Do you like the idea of a condominium going up in a public park? Because that’s what Nelson city council is planning to do at Cottonwood Park. Cottonwood Park is “a beautiful hidden treasure,” according to the city’s website. It won’t be for long if it’s the backyard for the people who live in new condos (they are called live-work spaces, but really they are condos with stores underneath).
Reviewing Railtown plans, I have no problem with new housing going up in some places in Railtown, but save Cottonwood Park. Use it, for example, for community garden space for other condo dwellers in Railtown, or a community amphitheatre.
The keyword here is “community” and the sense of it will be lost if condos are allowed in a public park. Wouldn’t it be creepy, picture it: you are meditating at the falls and you look up. A guy from Alberta is looking through binoculars at you from his patio! It would no longer be a public park.
Plus the samba band has tried many places to practice and this is the only one that has worked so far; that wouldn’t be the case with condo dwellers right there.
If the city is concerned with its use by transients and want eyes on the park, there will be plenty of new pedestrian traffic going through from the other condos in Railtown.

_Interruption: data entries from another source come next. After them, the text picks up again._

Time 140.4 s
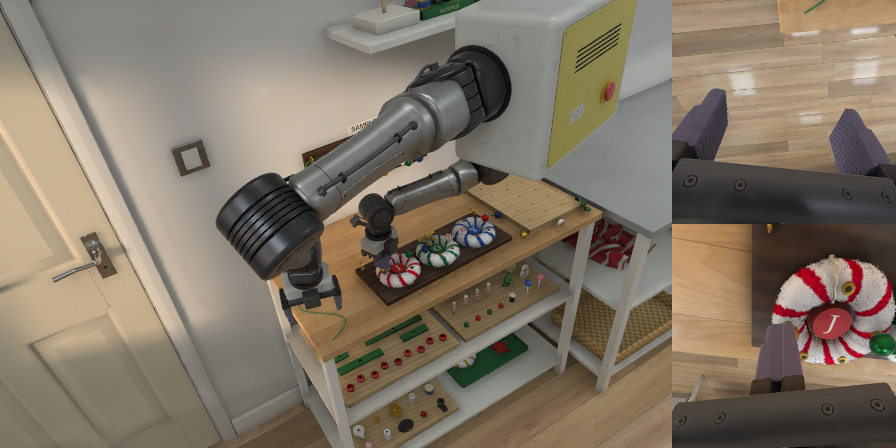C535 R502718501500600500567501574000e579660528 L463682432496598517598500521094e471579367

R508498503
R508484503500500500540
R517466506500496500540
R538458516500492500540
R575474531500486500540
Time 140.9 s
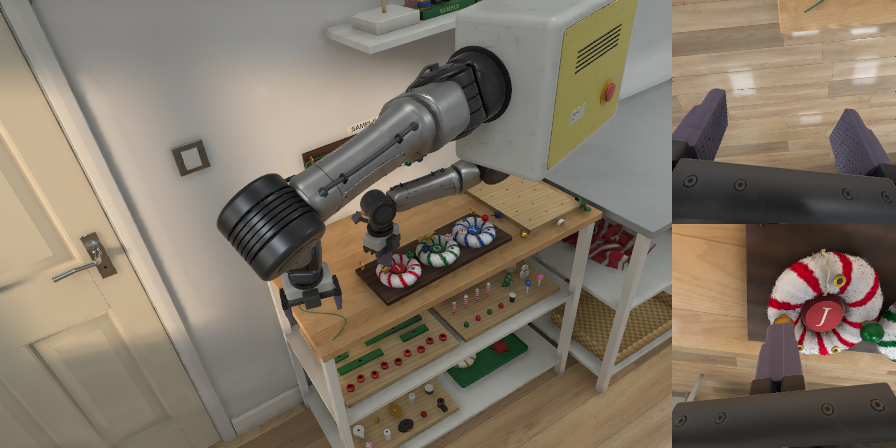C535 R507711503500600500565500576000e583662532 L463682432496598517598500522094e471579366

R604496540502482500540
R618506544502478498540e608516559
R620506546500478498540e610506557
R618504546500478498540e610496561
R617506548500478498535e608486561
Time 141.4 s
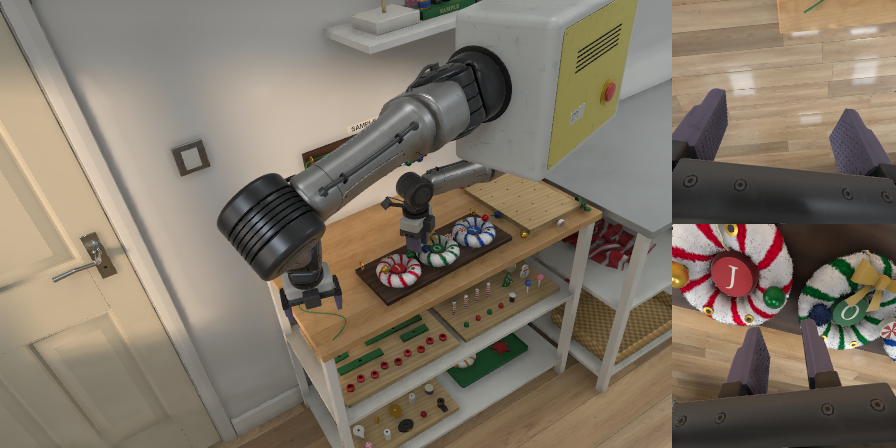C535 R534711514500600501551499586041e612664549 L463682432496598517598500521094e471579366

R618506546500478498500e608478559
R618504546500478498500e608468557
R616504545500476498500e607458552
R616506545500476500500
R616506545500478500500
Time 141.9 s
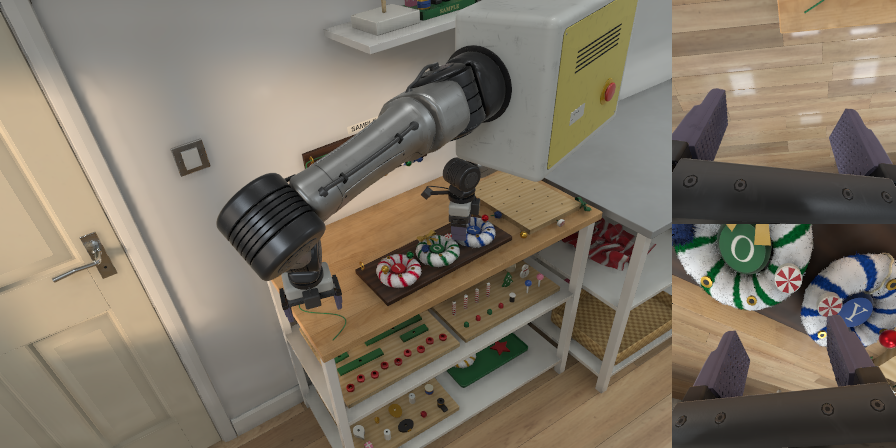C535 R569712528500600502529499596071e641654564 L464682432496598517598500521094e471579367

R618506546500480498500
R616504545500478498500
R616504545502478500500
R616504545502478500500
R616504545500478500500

Or how about hiring a caretaker of the park and giving them the red house that’s already there as a place to stay? Maybe those that hang out there with addictions just need some compassion, someone to buy them a coffee and to ask them to tell their life story. Or what about having a greenhouse that people with addictions can tend? Maybe some of the people the city wants to get rid of just need purpose, a sense they are not just the trash people treat them like.
I have a petition circulating around town until Friday about saving Cottonwood from condos. It’s at the Blue Mule Expresso Bar, PNW Garden Supply, and Kootenay Woodstoves. The online version is at bit.ly/CottonwoodPetition. Please stop in one of those locales and sign it so we can show council this will not fly.